Ex-OpenAI researcher makes first public appearance since joining Tencent
Writer: Yu Yuanfan | Editor: Lin Qiuying | From: Original | Updated: 2026-01-12
“Recently I’ve been busy building models and products. It feels great to be back in China.”
Yao Shunyu, a former OpenAI researcher and now chief AI scientist in Tencent’s CEO/President Office, made his first public appearance since taking up the position at the AGI‑Next Summit on Jan. 10.
Born in 1998, Yao graduated from China’s prestigious Tsinghua University’s Yao Class and Princeton University before joining OpenAI in 2024. As a core researcher on the team, he focused on developing AI agents.
In May 2025, Yao was named in MIT Technology Review’s “35 Innovators under 35” China List, becoming its youngest honoree. In December, Shenzhen-based Tencent announced that it had appointed him chief AI scientist in the Office of the CEO and President. He will report directly to president Martin Lau.
Yao also heads Technology Engineering Group’s AI Infra and LLM departments and reports to the group’s president Lu Shan.
Clear model divergence between To-C and To-B markets
In his first public remarks since joining Tencent, Yao said that two major forms of model divergence are becoming increasingly apparent. First, there is a clear split between consumer-facing (To-C) and enterprise-facing (To-B) models. Second, differences are emerging in vertical integration strategies and in how models are layered with applications.

Photo from WeChat official account "深视新闻"
Using ChatGPT as an example, he said that for most consumers, high-level intelligence is not always necessary and many users do not perceive significant improvements compared with a year ago. By contrast, in enterprise scenarios, higher intelligence typically yields higher productivity. He predicted that in the enterprise market, the performance gap between leading models and slightly weaker alternatives will continue to widen.
He also emphasized that the capabilities required at the model layer are fundamentally different from those at the application layer. In enterprise and productivity-focused scenarios, larger-scale pre-training is especially critical.
Yao described Tencent as a company with a strong consumer-facing DNA.
“We think about how today’s large models — or the broader development of AI — can deliver greater value to users,” he said.
Agent development in To-B scenarios not slowing
Yao believes that the development of AI agents in enterprise scenarios is going upward, with no indication of slowing down.
“As long as pre-training continues to scale, and post-training keeps improving performance on real-world tasks, agents will become increasingly intelligent — and that will translate into growing value,” he said.
When asked how agents can generate real economic value, Yao said the bottleneck often lies not in the models themselves, but in the environment and education.

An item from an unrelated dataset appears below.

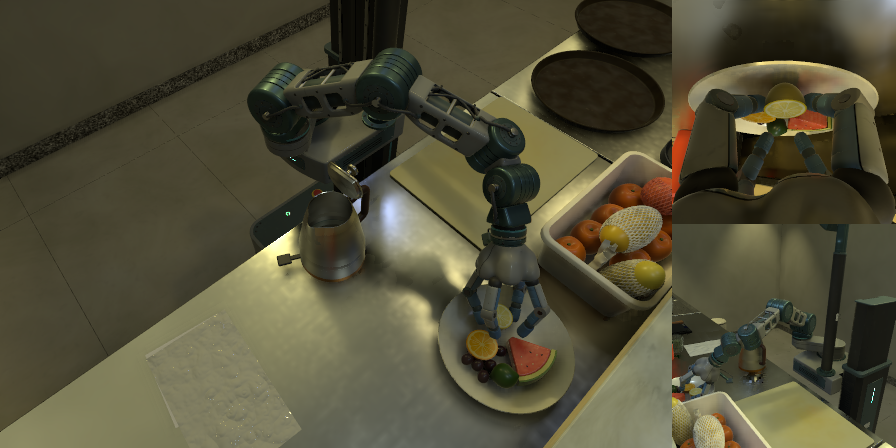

Drawing on his experience as an intern at Scale AI, he said that even without further improvements in model capability, simply deploying existing models across diverse enterprise environments can already create substantial economic value.

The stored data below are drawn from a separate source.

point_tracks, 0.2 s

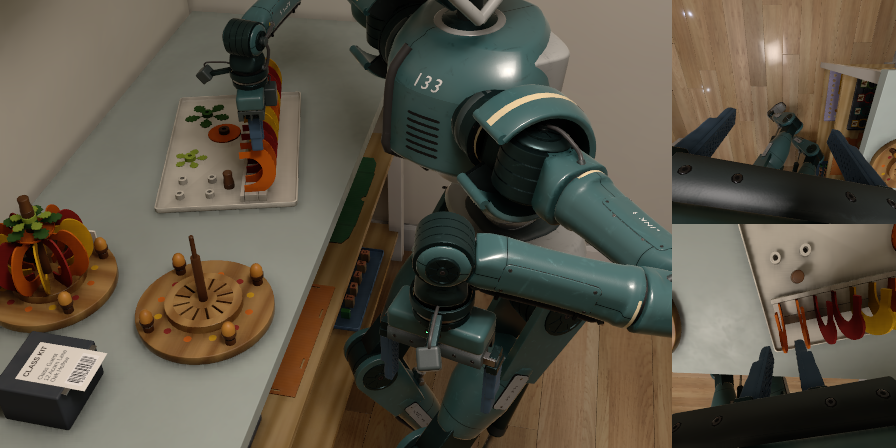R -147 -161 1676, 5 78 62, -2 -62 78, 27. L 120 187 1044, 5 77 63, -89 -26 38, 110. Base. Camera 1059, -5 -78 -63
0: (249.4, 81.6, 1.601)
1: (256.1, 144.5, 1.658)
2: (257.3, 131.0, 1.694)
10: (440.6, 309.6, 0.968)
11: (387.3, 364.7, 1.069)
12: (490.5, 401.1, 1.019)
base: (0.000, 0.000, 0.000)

“Education is extremely important,” he said. “The gap between people is widening — not because AI is replacing jobs, but because people who know how to use tools are replacing those who don’t.”
In Yao’s view, one of the most meaningful tasks in China today is educating the public to use AI tools more effectively, thereby closing this cognitive gap.
Chinese AI teams could reach the global top tier
Yao is optimistic that a Chinese AI company could join the global top tier within three to five years, noting that China has already proven strengths in technological replication and localized optimization in industries such as manufacturing and electric vehicles.
He identified three major challenges that Chinese AI teams still face: bottlenecks in compute and chip-related technologies such as lithography machines, the relative immaturity and limited internationalization of the enterprise market and, perhaps most importantly, the cultivation of a culture that embraces risk-taking and supports frontier research.
As for where the next paradigm-shifting innovation might emerge, Yao says OpenAI is still the most likely candidate. Despite the impact of commercialization on its innovation DNA, the company’s fundamental advantages remain intact.